Holoclemensia is an extinct genus of mammal of uncertain phylogenetic placement. It lived during the Early Cretaceous and its fossil remains were discovered in Texas.

==Description==

This genus is only known from a few isolated teeth. The upper molars had a paracone larger than the metacone, and a stylar platform with stylar cusps. The lower molars had a high protoconid, a small paraconid, and the hypoconulid and entoconid were close.

==Classification==

First described in 1968 by Slaughter, Holoclemensia texana is only known from a few teeth found in the Trinity Formation, in Texas. Slaughter initially described the remains under the name Clemensia, but this name was already in use for a genus of moths and the genus was renamed Holoclemensia. It was initially considered to be a basal marsupial, then was approached of the so-called group "Tribotheria", was later reconsidered as a marsupial, and was finally placed as a basal member of Metatheria. Despite its uncertain classification, Holoclemensia was probably close to the point where Metatherians and Eutherians diverged from each other.

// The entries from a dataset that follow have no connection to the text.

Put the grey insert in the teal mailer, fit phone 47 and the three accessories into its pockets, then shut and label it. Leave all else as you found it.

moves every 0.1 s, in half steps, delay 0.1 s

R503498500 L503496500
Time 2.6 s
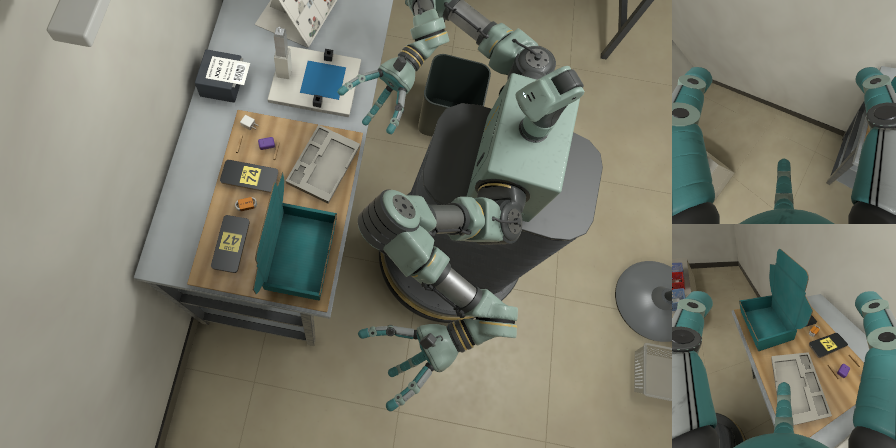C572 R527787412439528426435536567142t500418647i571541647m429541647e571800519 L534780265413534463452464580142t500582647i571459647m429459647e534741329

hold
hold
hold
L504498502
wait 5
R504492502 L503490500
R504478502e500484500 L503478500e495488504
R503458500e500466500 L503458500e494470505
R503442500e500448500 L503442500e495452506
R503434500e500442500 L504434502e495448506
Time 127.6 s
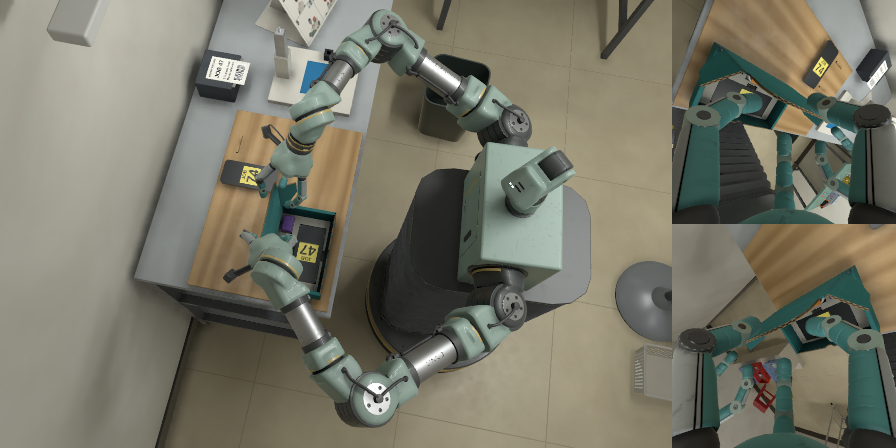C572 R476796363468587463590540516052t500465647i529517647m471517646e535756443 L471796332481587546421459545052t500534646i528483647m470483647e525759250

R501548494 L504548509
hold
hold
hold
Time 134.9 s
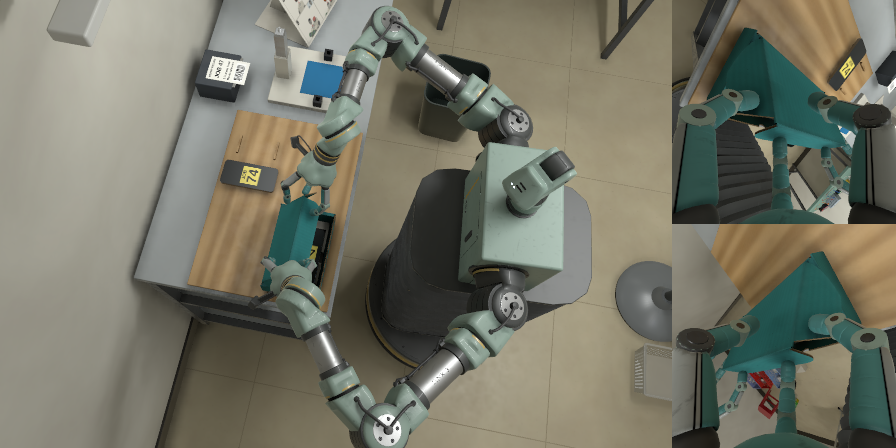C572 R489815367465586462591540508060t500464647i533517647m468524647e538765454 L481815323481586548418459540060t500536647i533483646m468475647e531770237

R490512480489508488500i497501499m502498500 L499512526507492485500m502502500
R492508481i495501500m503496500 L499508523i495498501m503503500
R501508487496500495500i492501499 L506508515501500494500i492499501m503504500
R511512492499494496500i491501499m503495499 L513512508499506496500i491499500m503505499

==References and Bibliography==

- Slaughter, B. H. 1968. Earliest known marsupials. Science 162:254-255
- Slaughter, B. H. 1968. Holoclemensia instead of Clemensia. Science 162:1306
- Davis, B.M. and Cifelli, R.L. 2011. Reappraisal of the tribosphenidan mammals from the Trinity Group (Aptian–Albian) of Texas and Oklahoma. Acta Palaeontologica Polonica 56 (3): 441–462.